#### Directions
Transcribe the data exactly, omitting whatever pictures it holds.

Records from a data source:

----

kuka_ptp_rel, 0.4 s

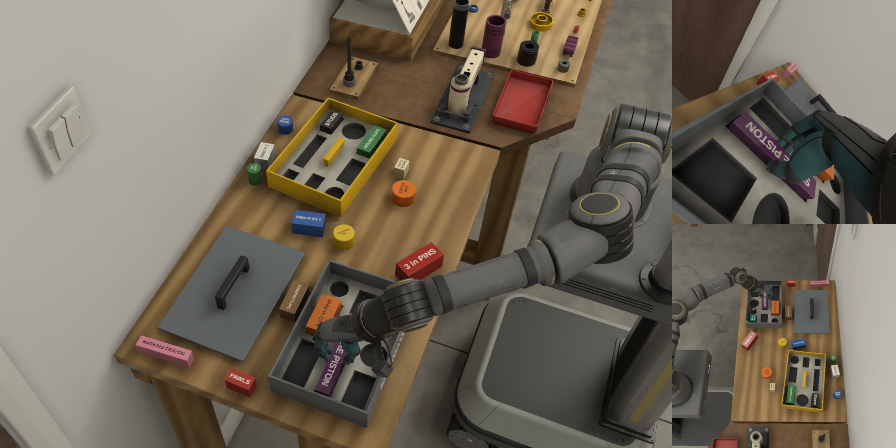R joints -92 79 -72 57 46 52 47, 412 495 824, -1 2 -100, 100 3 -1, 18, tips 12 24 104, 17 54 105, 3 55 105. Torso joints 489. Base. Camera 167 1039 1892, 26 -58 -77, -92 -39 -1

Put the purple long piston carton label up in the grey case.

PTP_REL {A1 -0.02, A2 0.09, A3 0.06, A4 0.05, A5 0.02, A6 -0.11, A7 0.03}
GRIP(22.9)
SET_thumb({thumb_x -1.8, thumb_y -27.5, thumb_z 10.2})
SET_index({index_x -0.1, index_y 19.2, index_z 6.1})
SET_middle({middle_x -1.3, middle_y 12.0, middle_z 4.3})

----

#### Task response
kuka_ptp_rel, 0.4 s

R joints -92 79 -72 57 46 52 47, 412 495 824, -1 2 -100, 100 3 -1, 18, tips 12 24 104, 17 54 105, 3 55 105. Torso joints 489. Base. Camera 167 1039 1892, 26 -58 -77, -92 -39 -1

Put the purple long piston carton label up in the grey case.

PTP_REL {A1 -0.02, A2 0.09, A3 0.06, A4 0.05, A5 0.02, A6 -0.11, A7 0.03}
GRIP(22.9)
SET_thumb({thumb_x -1.8, thumb_y -27.5, thumb_z 10.2})
SET_index({index_x -0.1, index_y 19.2, index_z 6.1})
SET_middle({middle_x -1.3, middle_y 12.0, middle_z 4.3})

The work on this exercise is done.